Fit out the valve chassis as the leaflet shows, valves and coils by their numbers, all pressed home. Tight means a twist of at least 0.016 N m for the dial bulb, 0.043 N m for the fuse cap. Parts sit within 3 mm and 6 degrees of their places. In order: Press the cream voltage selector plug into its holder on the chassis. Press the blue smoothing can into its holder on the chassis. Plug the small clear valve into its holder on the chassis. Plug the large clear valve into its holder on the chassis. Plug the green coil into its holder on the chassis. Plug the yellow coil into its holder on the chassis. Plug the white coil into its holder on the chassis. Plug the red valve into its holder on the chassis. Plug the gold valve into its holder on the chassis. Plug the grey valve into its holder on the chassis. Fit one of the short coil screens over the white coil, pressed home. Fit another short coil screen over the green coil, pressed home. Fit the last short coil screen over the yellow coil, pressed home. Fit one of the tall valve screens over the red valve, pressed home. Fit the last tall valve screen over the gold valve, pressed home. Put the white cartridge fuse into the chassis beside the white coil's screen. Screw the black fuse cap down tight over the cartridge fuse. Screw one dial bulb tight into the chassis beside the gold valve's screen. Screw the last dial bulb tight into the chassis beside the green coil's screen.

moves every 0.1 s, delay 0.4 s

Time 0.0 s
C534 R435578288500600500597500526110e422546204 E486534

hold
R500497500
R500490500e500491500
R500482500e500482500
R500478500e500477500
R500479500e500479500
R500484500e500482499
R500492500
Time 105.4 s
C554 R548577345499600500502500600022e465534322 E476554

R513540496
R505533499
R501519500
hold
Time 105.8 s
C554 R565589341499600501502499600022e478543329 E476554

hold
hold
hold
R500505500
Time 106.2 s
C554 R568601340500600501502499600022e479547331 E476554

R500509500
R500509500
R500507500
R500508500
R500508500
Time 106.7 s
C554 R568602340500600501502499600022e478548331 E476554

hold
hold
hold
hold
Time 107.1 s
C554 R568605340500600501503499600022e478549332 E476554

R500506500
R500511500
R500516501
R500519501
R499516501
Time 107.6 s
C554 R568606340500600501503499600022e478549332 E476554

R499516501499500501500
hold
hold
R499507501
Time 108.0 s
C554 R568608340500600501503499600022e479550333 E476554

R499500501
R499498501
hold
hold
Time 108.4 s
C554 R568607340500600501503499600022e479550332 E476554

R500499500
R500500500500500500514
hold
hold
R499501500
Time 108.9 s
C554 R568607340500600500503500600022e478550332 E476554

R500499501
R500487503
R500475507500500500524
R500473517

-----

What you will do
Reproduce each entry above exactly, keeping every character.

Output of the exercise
Fit out the valve chassis as the leaflet shows, valves and coils by their numbers, all pressed home. Tight means a twist of at least 0.016 N m for the dial bulb, 0.043 N m for the fuse cap. Parts sit within 3 mm and 6 degrees of their places. In order: Press the cream voltage selector plug into its holder on the chassis. Press the blue smoothing can into its holder on the chassis. Plug the small clear valve into its holder on the chassis. Plug the large clear valve into its holder on the chassis. Plug the green coil into its holder on the chassis. Plug the yellow coil into its holder on the chassis. Plug the white coil into its holder on the chassis. Plug the red valve into its holder on the chassis. Plug the gold valve into its holder on the chassis. Plug the grey valve into its holder on the chassis. Fit one of the short coil screens over the white coil, pressed home. Fit another short coil screen over the green coil, pressed home. Fit the last short coil screen over the yellow coil, pressed home. Fit one of the tall valve screens over the red valve, pressed home. Fit the last tall valve screen over the gold valve, pressed home. Put the white cartridge fuse into the chassis beside the white coil's screen. Screw the black fuse cap down tight over the cartridge fuse. Screw one dial bulb tight into the chassis beside the gold valve's screen. Screw the last dial bulb tight into the chassis beside the green coil's screen.

moves every 0.1 s, delay 0.4 s

Time 0.0 s
C534 R435578288500600500597500526110e422546204 E486534

hold
R500497500
R500490500e500491500
R500482500e500482500
R500478500e500477500
R500479500e500479500
R500484500e500482499
R500492500
Time 105.4 s
C554 R548577345499600500502500600022e465534322 E476554

R513540496
R505533499
R501519500
hold
Time 105.8 s
C554 R565589341499600501502499600022e478543329 E476554

hold
hold
hold
R500505500
Time 106.2 s
C554 R568601340500600501502499600022e479547331 E476554

R500509500
R500509500
R500507500
R500508500
R500508500
Time 106.7 s
C554 R568602340500600501502499600022e478548331 E476554

hold
hold
hold
hold
Time 107.1 s
C554 R568605340500600501503499600022e478549332 E476554

R500506500
R500511500
R500516501
R500519501
R499516501
Time 107.6 s
C554 R568606340500600501503499600022e478549332 E476554

R499516501499500501500
hold
hold
R499507501
Time 108.0 s
C554 R568608340500600501503499600022e479550333 E476554

R499500501
R499498501
hold
hold
Time 108.4 s
C554 R568607340500600501503499600022e479550332 E476554

R500499500
R500500500500500500514
hold
hold
R499501500
Time 108.9 s
C554 R568607340500600500503500600022e478550332 E476554

R500499501
R500487503
R500475507500500500524
R500473517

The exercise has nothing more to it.